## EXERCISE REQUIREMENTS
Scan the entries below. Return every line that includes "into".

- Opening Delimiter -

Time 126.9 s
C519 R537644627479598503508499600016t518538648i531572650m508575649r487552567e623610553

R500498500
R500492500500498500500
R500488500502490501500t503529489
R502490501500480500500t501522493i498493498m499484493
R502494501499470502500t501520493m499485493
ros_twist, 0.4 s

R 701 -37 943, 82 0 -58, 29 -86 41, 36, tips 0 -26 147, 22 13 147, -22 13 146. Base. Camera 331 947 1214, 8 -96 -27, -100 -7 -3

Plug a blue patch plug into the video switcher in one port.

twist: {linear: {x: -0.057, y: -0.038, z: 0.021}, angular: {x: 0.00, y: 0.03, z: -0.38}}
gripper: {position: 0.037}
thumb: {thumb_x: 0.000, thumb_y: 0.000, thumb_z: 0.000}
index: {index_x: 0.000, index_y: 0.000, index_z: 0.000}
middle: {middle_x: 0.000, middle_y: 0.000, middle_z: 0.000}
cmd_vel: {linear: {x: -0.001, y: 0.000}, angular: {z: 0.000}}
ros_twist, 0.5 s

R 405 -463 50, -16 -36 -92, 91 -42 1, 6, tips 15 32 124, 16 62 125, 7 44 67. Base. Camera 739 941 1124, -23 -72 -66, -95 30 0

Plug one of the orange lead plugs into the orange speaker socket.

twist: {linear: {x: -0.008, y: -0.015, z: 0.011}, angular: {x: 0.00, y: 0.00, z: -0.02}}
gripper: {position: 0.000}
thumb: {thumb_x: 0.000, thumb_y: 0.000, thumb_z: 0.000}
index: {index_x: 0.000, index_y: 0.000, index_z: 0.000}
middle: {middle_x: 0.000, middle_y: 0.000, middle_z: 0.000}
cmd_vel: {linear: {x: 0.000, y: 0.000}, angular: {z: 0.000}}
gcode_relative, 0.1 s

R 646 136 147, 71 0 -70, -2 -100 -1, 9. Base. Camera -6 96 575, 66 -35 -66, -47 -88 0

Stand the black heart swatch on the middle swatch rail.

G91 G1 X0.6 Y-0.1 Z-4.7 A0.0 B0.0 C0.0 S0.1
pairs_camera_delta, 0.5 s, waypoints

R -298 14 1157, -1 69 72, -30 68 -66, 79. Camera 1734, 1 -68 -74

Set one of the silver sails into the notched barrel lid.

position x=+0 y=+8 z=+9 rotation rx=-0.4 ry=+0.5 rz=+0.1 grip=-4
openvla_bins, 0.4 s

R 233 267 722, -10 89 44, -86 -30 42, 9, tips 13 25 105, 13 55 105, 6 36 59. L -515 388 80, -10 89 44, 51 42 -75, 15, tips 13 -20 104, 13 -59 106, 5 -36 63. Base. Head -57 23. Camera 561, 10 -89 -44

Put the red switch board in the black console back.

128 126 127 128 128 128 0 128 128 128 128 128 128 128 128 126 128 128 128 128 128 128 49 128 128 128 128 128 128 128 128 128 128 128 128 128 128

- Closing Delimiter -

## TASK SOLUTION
Plug a blue patch plug into the video switcher in one port.
Plug one of the orange lead plugs into the orange speaker socket.
Set one of the silver sails into the notched barrel lid.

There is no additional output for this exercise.